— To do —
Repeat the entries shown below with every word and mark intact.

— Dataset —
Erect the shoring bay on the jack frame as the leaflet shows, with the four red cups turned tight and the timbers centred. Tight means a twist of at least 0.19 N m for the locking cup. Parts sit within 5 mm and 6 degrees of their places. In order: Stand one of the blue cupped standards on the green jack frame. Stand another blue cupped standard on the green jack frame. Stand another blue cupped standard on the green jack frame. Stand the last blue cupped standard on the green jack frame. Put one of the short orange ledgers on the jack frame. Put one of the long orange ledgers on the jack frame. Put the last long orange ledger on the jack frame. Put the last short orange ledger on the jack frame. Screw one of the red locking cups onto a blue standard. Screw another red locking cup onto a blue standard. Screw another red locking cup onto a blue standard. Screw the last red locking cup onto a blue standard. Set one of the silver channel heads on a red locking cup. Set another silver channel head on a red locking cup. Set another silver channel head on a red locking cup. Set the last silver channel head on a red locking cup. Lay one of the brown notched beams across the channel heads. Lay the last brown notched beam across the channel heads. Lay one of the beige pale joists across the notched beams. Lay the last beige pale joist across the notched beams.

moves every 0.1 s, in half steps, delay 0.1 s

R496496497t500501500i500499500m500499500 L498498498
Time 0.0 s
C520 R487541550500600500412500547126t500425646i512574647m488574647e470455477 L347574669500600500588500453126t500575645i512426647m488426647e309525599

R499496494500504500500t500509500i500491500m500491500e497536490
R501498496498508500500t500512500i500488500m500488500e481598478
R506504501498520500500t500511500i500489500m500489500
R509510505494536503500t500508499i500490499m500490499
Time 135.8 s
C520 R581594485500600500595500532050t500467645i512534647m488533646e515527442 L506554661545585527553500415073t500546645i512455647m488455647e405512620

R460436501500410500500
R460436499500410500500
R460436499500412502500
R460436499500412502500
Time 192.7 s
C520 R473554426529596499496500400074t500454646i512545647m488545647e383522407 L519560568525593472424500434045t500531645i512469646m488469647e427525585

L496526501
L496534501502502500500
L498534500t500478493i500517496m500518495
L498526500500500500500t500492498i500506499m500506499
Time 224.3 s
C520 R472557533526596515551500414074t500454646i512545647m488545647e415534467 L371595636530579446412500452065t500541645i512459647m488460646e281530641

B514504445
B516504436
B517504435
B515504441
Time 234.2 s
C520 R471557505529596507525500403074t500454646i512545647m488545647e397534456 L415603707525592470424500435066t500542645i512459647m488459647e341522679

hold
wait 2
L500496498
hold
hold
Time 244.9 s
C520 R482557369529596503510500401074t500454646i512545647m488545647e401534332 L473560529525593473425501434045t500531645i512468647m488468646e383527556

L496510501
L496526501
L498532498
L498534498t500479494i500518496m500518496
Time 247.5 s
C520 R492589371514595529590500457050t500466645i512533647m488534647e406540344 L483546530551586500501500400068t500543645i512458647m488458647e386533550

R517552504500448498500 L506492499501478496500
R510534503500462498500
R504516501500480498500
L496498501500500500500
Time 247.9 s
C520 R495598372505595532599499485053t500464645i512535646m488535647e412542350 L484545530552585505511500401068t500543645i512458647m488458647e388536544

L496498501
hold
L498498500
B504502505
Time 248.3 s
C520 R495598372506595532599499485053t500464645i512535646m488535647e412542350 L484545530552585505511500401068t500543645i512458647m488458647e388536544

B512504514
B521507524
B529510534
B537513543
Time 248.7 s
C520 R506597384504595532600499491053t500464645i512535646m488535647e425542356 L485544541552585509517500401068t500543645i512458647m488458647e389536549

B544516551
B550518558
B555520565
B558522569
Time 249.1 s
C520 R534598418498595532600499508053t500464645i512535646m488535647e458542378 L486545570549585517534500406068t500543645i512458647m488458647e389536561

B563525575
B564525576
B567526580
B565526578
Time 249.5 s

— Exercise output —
Erect the shoring bay on the jack frame as the leaflet shows, with the four red cups turned tight and the timbers centred. Tight means a twist of at least 0.19 N m for the locking cup. Parts sit within 5 mm and 6 degrees of their places. In order: Stand one of the blue cupped standards on the green jack frame. Stand another blue cupped standard on the green jack frame. Stand another blue cupped standard on the green jack frame. Stand the last blue cupped standard on the green jack frame. Put one of the short orange ledgers on the jack frame. Put one of the long orange ledgers on the jack frame. Put the last long orange ledger on the jack frame. Put the last short orange ledger on the jack frame. Screw one of the red locking cups onto a blue standard. Screw another red locking cup onto a blue standard. Screw another red locking cup onto a blue standard. Screw the last red locking cup onto a blue standard. Set one of the silver channel heads on a red locking cup. Set another silver channel head on a red locking cup. Set another silver channel head on a red locking cup. Set the last silver channel head on a red locking cup. Lay one of the brown notched beams across the channel heads. Lay the last brown notched beam across the channel heads. Lay one of the beige pale joists across the notched beams. Lay the last beige pale joist across the notched beams.

moves every 0.1 s, in half steps, delay 0.1 s

R496496497t500501500i500499500m500499500 L498498498
Time 0.0 s
C520 R487541550500600500412500547126t500425646i512574647m488574647e470455477 L347574669500600500588500453126t500575645i512426647m488426647e309525599

R499496494500504500500t500509500i500491500m500491500e497536490
R501498496498508500500t500512500i500488500m500488500e481598478
R506504501498520500500t500511500i500489500m500489500
R509510505494536503500t500508499i500490499m500490499
Time 135.8 s
C520 R581594485500600500595500532050t500467645i512534647m488533646e515527442 L506554661545585527553500415073t500546645i512455647m488455647e405512620

R460436501500410500500
R460436499500410500500
R460436499500412502500
R460436499500412502500
Time 192.7 s
C520 R473554426529596499496500400074t500454646i512545647m488545647e383522407 L519560568525593472424500434045t500531645i512469646m488469647e427525585

L496526501
L496534501502502500500
L498534500t500478493i500517496m500518495
L498526500500500500500t500492498i500506499m500506499
Time 224.3 s
C520 R472557533526596515551500414074t500454646i512545647m488545647e415534467 L371595636530579446412500452065t500541645i512459647m488460646e281530641

B514504445
B516504436
B517504435
B515504441
Time 234.2 s
C520 R471557505529596507525500403074t500454646i512545647m488545647e397534456 L415603707525592470424500435066t500542645i512459647m488459647e341522679

hold
wait 2
L500496498
hold
hold
Time 244.9 s
C520 R482557369529596503510500401074t500454646i512545647m488545647e401534332 L473560529525593473425501434045t500531645i512468647m488468646e383527556

L496510501
L496526501
L498532498
L498534498t500479494i500518496m500518496
Time 247.5 s
C520 R492589371514595529590500457050t500466645i512533647m488534647e406540344 L483546530551586500501500400068t500543645i512458647m488458647e386533550

R517552504500448498500 L506492499501478496500
R510534503500462498500
R504516501500480498500
L496498501500500500500
Time 247.9 s
C520 R495598372505595532599499485053t500464645i512535646m488535647e412542350 L484545530552585505511500401068t500543645i512458647m488458647e388536544

L496498501
hold
L498498500
B504502505
Time 248.3 s
C520 R495598372506595532599499485053t500464645i512535646m488535647e412542350 L484545530552585505511500401068t500543645i512458647m488458647e388536544

B512504514
B521507524
B529510534
B537513543
Time 248.7 s
C520 R506597384504595532600499491053t500464645i512535646m488535647e425542356 L485544541552585509517500401068t500543645i512458647m488458647e389536549

B544516551
B550518558
B555520565
B558522569
Time 249.1 s
C520 R534598418498595532600499508053t500464645i512535646m488535647e458542378 L486545570549585517534500406068t500543645i512458647m488458647e389536561

B563525575
B564525576
B567526580
B565526578
Time 249.5 s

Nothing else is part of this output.